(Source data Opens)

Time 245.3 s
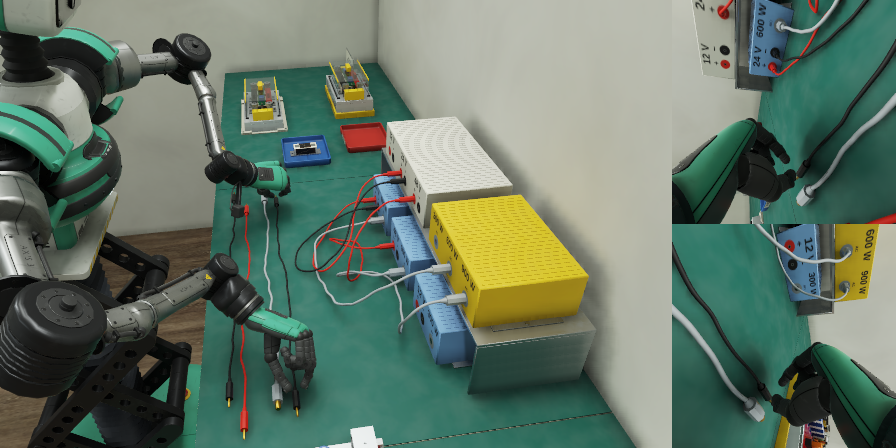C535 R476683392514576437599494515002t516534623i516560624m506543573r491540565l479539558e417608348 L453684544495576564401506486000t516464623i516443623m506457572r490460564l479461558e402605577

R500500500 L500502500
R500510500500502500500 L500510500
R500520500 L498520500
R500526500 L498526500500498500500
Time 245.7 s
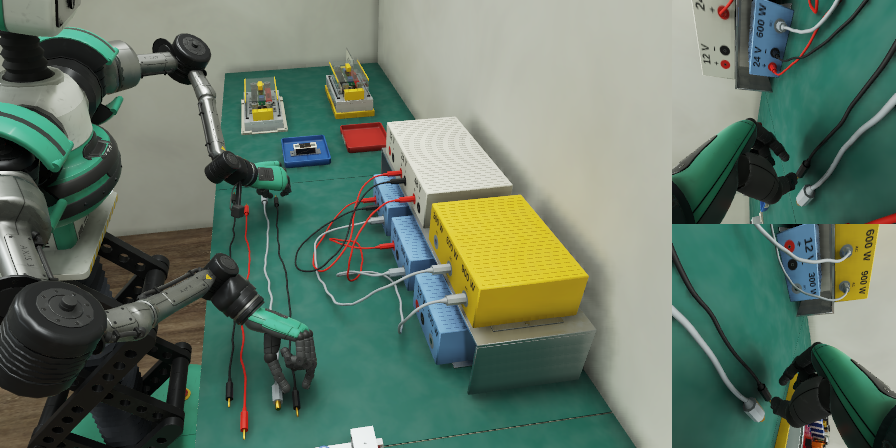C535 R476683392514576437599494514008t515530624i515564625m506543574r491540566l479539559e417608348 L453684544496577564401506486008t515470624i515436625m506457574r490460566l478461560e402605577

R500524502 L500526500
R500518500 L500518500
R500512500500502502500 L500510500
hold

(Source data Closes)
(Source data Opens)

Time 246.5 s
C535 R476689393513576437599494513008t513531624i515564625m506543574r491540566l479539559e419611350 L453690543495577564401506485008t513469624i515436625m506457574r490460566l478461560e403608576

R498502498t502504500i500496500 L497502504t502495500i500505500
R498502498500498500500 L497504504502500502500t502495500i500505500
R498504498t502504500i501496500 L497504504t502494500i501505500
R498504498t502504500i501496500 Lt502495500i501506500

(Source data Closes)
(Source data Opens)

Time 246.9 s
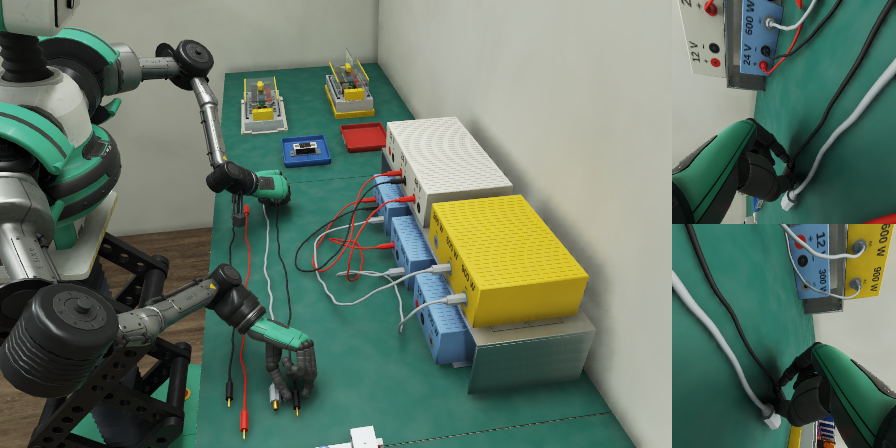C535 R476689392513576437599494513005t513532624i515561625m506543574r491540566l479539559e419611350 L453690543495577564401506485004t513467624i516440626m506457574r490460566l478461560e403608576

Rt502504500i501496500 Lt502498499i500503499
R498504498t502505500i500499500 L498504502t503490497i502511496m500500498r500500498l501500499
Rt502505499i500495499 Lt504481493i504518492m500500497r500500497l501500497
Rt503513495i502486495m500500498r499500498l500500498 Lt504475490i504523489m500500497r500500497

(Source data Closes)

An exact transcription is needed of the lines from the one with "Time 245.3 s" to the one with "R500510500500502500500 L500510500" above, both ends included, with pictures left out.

Time 245.3 s
C535 R476683392514576437599494515002t516534623i516560624m506543573r491540565l479539558e417608348 L453684544495576564401506486000t516464623i516443623m506457572r490460564l479461558e402605577

R500500500 L500502500
R500510500500502500500 L500510500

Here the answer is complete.